J. Arango^*,2,3, I. Misztal^*, S. Tsuruta^*, M. Culbertson and W. Herring

^* Department of Animal and Dairy Science, University of Georgia, Athens 30602-2771; and and Smithfield Premium Genetics, Roanoke Rapids, NC 27870

	Abstract

Top Abstract Introduction Materials and Methods Results and Discussion Implications Appendix Literature Cited

 
Records of on-test ADG of Large White gilts were analyzed to estimate variance components of direct and associative genetic effects. Models included the effects of contemporary group (farm-barn-batch), birth litter, pen group, and direct and associative additive genetic effects. The area of each pen was 14 m². The additive genetic variance was a function of the number of competitors in a group, the additive relationships between the animal performing the record and its pen mates, and the additive relationships between pen mates. To partially account for differences in the number of pen mates, a covariable (q_i = 1, 1/n, or 1/n) was added to the associative genetic effect.
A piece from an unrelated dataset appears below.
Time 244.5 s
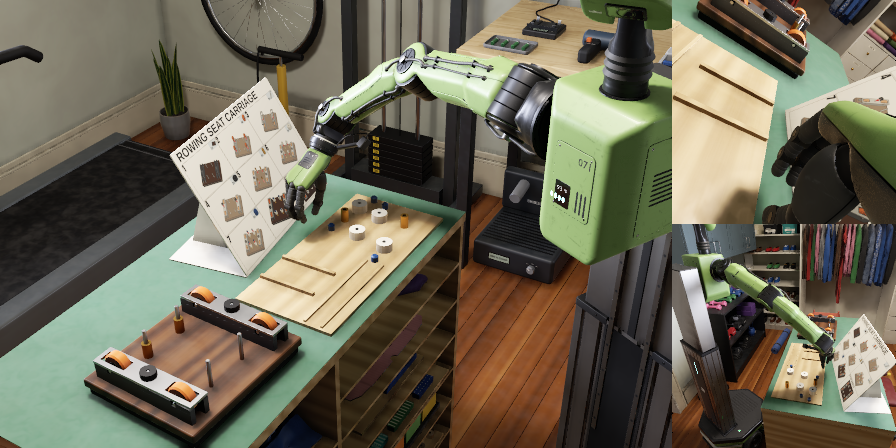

There were 4,946 records from 2,409 litters and 362 pen groups. Pen group size ranged from 12 to 16 gilts. Analyses by REML converged very slowly. A grid search showed that the likelihood function was almost flat when the additive genetic associative effect was fitted. Estimates of direct and associative heritability were 0.15 and 0.03, respectively. Within the BLUPF90 family of programs, the mixed-model equations can be set up directly. For variance component estimation, simple programs (REMLF90 and GIBBSF90) worked without modifications, but more optimized programs did not. Estimates obtained using the three values of q_i were similar. With the data structure available for this study and under an environment with relative low competition among animals, accurate estimation of associative genetic effects was not possible. Estimation of competitive effects with large pen size is difficult. The magnitude of competition effects may be larger in commercial populations, where housing is denser and food is limited.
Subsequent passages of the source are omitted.